Ok, I just wanted to know whether this example would require the same kind of interface.

I committed a change yesterday which implements value iterators for the histograms. This allows code like this:

auto h = /* make a histogram */
std::vector<double> csum;
std::partial_sum(h.begin(), h.end(), std::back_inserter(csum));

The forward iterator returned here iterates over the values of the histogram in implementation-defined order, skipping under-/overflow bins. For 1d-histograms, this is guaranteed to be the normal order you would expect from any 1d container.

This code works well for 1d-histograms. So what if I have 2d? The forward iterator can tell you the current 2d index of the value it points to. To fill a boost::multi_array, you would do

auto h = /* make 2d histogram, 2x3 */
boost::multi_array<double, 2> a(boost::extends[2][3]);
for (auto iter = h.begin(); iter != h.end(); ++iter)
        a[iter.idx(0)][iter.idx(1)] = *iter;

This iterator is modelled after numpy.nditer in Python.

This approach has pros and cons:
+ simplest solution for users of 1d-histograms who do not care about variances and under-/overflow bins
- still hand-written loop required for multi-dimensional histograms and to access both values and variances

I originally wanted to provide a conversion to const_multi_array_ref, which would solve the iteration problem by connecting histogram to an established multi-dimensional array interface. I looked into the reference and I don't see how it can work, because const_multi_array_ref seems to require raw memory access. I cannot easily hand out a raw pointer to the internal counter memory, because the default storage handles this memory dynamically and switches the internal type used to store the counts as needed. If the type is not known at compile time, I cannot provide a raw pointer with the appropriate type to const_multi_array_ref. It may be possible to use a fancy pointer here (the template allows to specify the pointer type), which does the conversion into a fixed value type upon dereferencing, but I still see conflicts with the multi_array interface, which provides raw access to its internal memory with methods data() and origin().

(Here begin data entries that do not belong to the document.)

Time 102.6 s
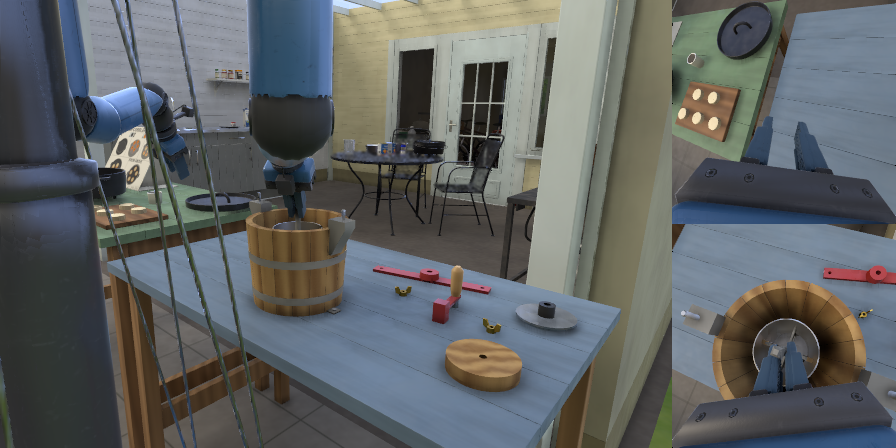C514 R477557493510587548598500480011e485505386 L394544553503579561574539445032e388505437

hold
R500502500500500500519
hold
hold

However, I could convert the internal counters to double when the conversion to const_multi_array_ref is called. This would allow me to hand out a raw pointer to memory. For storage policies which use a fixed counter type, no conversion would be necessary, so that would work as well.

>> I think we need several iterators then. The current axis iterators iterate over the bins definition, not really over the bin content of the histogram itself. I chose the current iterators in this way, because I believe this scheme generalises well to the multi-dimensional case. I wouldn't replace these iterators, because they seem useful to me, but additional iterators that iterate over the bin values and play well with algorithms are also clearly needed.
> I would rename the current indexing iterator so something like
> bin_iterator because it does something special:
>
>  using bin_iterator = unspecified;
>  bin_iterator bin_begin() const;
>  bin_iterator bin_end() const;

I suppose you suggest this to provide more clarity on what the axis iterators iterate over, but this solution has some drawbacks.

The philosophy in this library is to regard an axis as a logical collection of bins (the individual bins do not really exist physically as objects in memory). If you see an axis like that, then you would expect `begin()` and `end()` to provide iterators over the bins. The axis does not know anything about the histogram it belongs to, it is a sub-structure without a callback into the super-structure. Therefore, it technically cannot even provide an iterator over the histogram values in the current design. This hierarchical separation is a nice feature.

I would argue that iterators should not be named for documentation purposes, there are algorithms which expect the standard names const_iterator and iterator, and most of the time you would write `auto` nowadays, so that the typename does not appear in the source code and thus you loose it as a source of self-documentation. The case against `bin_begin()` and `bin_end()` is based on the lost compatibility with range-based for loops, which expect the standard names `begin()` and `end()`.

I think it is better to emphasise the philosophy behind the design in the documentation to clear up these misunderstandings, no?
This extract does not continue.